Chapter 25 Scheffe Correction for Data Snooping
When you have a contrast suggested by the data, you need to use the Scheffe adjustment to get control of any error rates. Scheffe is conservative, controlling the strong familywise error rate for an arbitrarily large number of contrasts, including contrasts suggested by the data.
We illustrate with the concrete strength data.> library(cfcdae)
> data("ConcreteStrength")
> concrete.separate <- lm(strength~fiberPct,data=ConcreteStrength)
> anova(concrete.separate)
Analysis of Variance Table
Response: strength
Df Sum Sq Mean Sq F value Pr(>F)
fiberPct 4 6.2627 1.56567 12.975 0.0005713 ***
Residuals 10 1.2067 0.12067
---
Signif. codes: 0 '***' 0.001 '**' 0.01 '*' 0.05 '.' 0.1 ' ' 1
> model.effects(concrete.separate,fiberPct)
0 0.25 0.5 0.75 1
0.593333333 0.693333333 -0.006666667 -0.173333333 -1.106666667
> linear.contrast(concrete.separate,fiberPct,c(.25,.25,.25,.25,-1))
estimates se t-value p-value lower-ci upper-ci
1 1.383333 0.2242271 6.169341 0.0001056076 0.8837243 1.882942
attr(,"class")
[1] "linear.contrast"
> linear.contrast(concrete.separate,fiberPct,c(.25,.25,.25,.25,-1),
+ scheffe=TRUE)
estimates se t-value p-value lower-ci upper-ci
1 1.383333 0.2242271 6.169341 0.001934182 0.5469874 2.219679
attr(,"class")
[1] "linear.contrast"
The p-value is still pretty small, about .002, but that is 20 times the size of the unadjusted p-value. So it’s still significant after adjustment, but not nearly as significant as the naive p-value would suggest.

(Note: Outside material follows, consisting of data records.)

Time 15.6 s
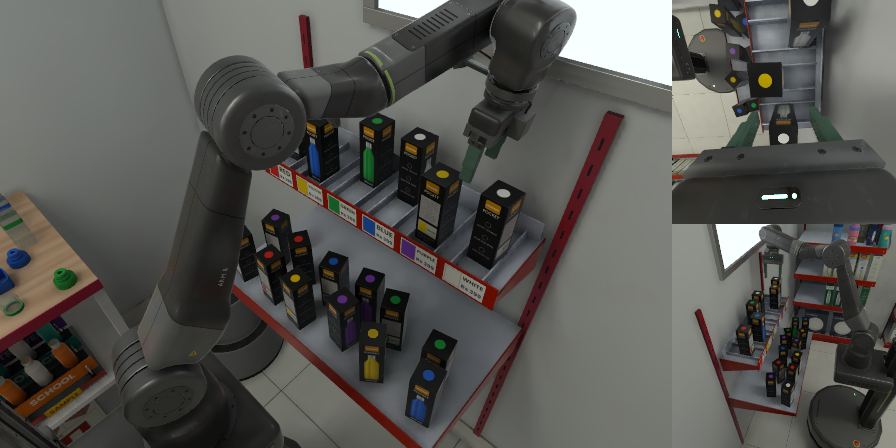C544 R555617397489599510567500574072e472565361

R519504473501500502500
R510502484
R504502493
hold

We have a completely analogous story when we look at the birch seedlings treated with acid mist.> data(BirchSeedlings)
> birch.separate <- lm(weights~pH,data=BirchSeedlings)
> anova(birch.separate)
Analysis of Variance Table
Response: weights
Df Sum Sq Mean Sq F value Pr(>F)
pH 4 0.7627 0.19068 16.023 1.292e-11 ***
Residuals 235 2.7965 0.01190
---
Signif. codes: 0 '***' 0.001 '**' 0.01 '*' 0.05 '.' 0.1 ' ' 1
> model.effects(birch.separate,pH)
4.7 4 3.3 3 2.3
0.05139583 0.01037500 0.03445833 0.01239583 -0.10862500
> linear.contrast(birch.separate,pH,c(.25,.25,.25,.25,-1),conf=.99) #unadjusted
estimates se t-value p-value lower-ci upper-ci
1 0.1357812 0.01760377 7.71319 3.470545e-13 0.09006581 0.1814967
attr(,"class")
[1] "linear.contrast"
> linear.contrast(birch.separate,pH,c(.25,.25,.25,.25,-1),conf=.99,scheffe=TRUE) # Scheffe adjusted
estimates se t-value p-value lower-ci upper-ci
1 0.1357812 0.01760377 7.71319 7.541588e-11 0.07086223 0.2007003
attr(,"class")
[1] "linear.contrast"
Again in this example, the adjusted p-value is still quite small, but it is 200 times the unadjusted p-value.